SMA revealed significant differences in nutrient utilization patterns among the three cell types. CMPCs exhibited a significantly lower rate of glucose utilization compared to cMFBs and C2C12s. C2C12s and cMFBs depleted glucose more rapidly, almost completely by day 10. Lactate accumulation followed an inverse pattern to glucose consumption. While all three cell types proliferated well, C2C12s showed exponential growth for about two days, cMFBs for 7 days, and CMPCs for 4 days. CMPCs began differentiating into myotubes by day 3, C2C12s by day 5, and cMFBs did not differentiate during the 3-week culture period. Amino acid analysis indicated that several amino acids (glutamine, arginine, serine, isoleucine, leucine, and methionine) were partially depleted, with glutamine being consumed the most. Serine was almost completely depleted by day 7 in C2C12 cultures. No significant decreases were observed in water-soluble vitamin or mineral concentrations. The multiplex cytokine screen revealed variations in cytokine depletion rates, although statistical power was limited by the number of replicates. bFGF displayed significant decreases over time. Analysis of specific nutrient utilization rates (ng/cell/day) revealed that the cell lineage and species origin significantly influenced the early-phase utilization rates of key nutrients. This is less significant later in the culture. CMFBs used glucose and glutamine more rapidly and produced less lactate initially compared to other cell types, suggesting differences in glucose metabolism pathways. The CMPCs did not completely deplete the glucose in the media.

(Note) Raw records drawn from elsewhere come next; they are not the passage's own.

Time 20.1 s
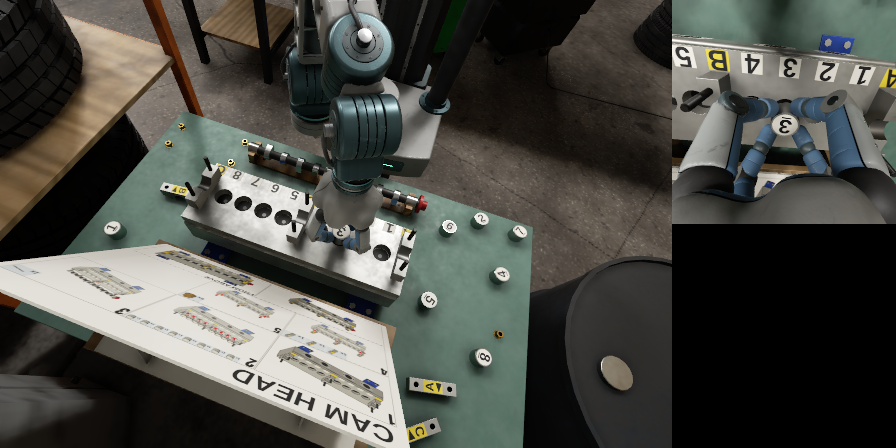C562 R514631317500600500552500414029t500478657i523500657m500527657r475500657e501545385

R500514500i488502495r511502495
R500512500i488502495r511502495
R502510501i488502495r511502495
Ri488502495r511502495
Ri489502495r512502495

This study's findings confirm that CM-relevant cell types have varied nutrient requirements, disproving the assumption of similar needs. The significant differences in glucose consumption and other nutrient utilization patterns highlight the limitations of using a single, generic medium. The observation that many vitamins and minerals were not significantly depleted suggests potential cost savings by excluding unnecessary components from CM media. The influence of cell density and differentiation status on metabolic activity further complicates media formulation. The relatively high passage number of the C2C12 cells compared to primary chicken cells is a limitation that requires further investigation, as it could affect metabolic patterns. The reliance on FBS in the experimental media introduces batch variability and might also affect results. While this study used FBS to better reflect common laboratory conditions, future studies could utilize chemically defined or serum-free media for comparison.

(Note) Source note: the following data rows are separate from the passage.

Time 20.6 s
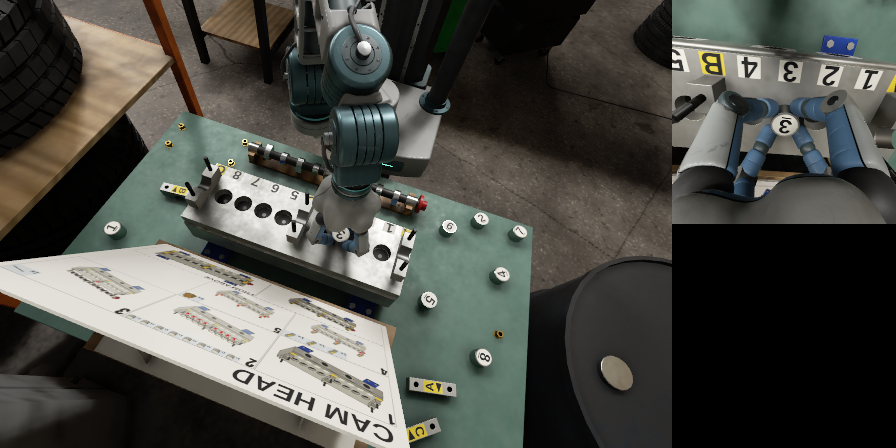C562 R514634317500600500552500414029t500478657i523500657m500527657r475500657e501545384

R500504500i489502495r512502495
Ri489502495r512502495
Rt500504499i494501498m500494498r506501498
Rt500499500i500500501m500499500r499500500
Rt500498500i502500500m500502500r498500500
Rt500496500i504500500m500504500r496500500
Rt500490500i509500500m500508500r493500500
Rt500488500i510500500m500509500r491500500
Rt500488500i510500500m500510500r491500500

This study demonstrates the cell-type and species-specific nature of nutrient requirements for cultivated meat production. A one-size-fits-all approach to media formulation is inefficient and costly. Future research should focus on optimizing media for specific cell types, exploring serum-free media alternatives, and investigating the impact of nutrient excess on cell growth. The development of robust, streamlined, and accessible media optimization methods is crucial for advancing the cultivated meat industry.

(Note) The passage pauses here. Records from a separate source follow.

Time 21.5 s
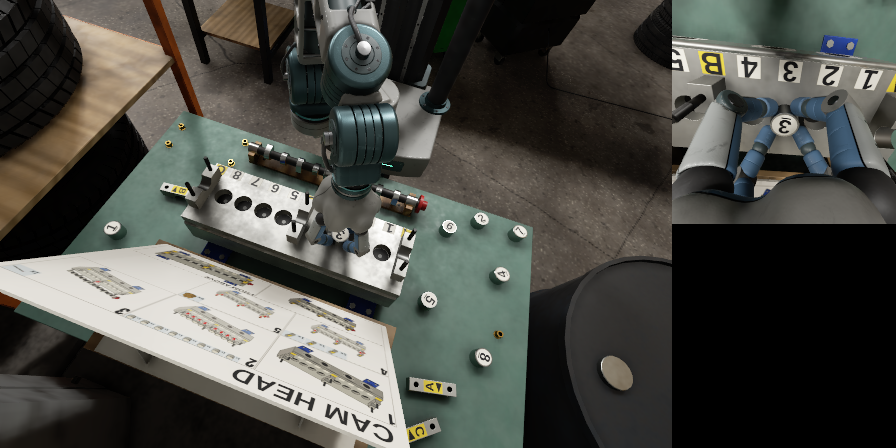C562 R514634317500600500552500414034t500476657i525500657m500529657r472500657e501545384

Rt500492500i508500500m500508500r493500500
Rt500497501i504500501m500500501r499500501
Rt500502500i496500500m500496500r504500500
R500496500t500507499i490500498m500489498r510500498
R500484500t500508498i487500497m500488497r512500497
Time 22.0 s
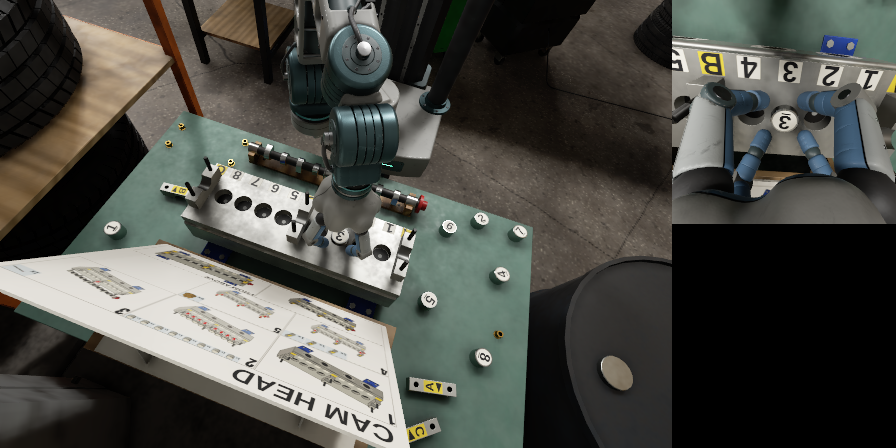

The use of FBS in the culture media introduces inherent variability due to batch differences, which could confound interpretations. The limited number of biological replicates for the multiplex cytokine analysis reduced statistical power. The study used a 2D culture system, potentially affecting the generalizability of results to larger-scale, 3D or suspension cultures. The differences in passage numbers between the immortalized C2C12 cells and primary chicken cells might influence metabolic activity.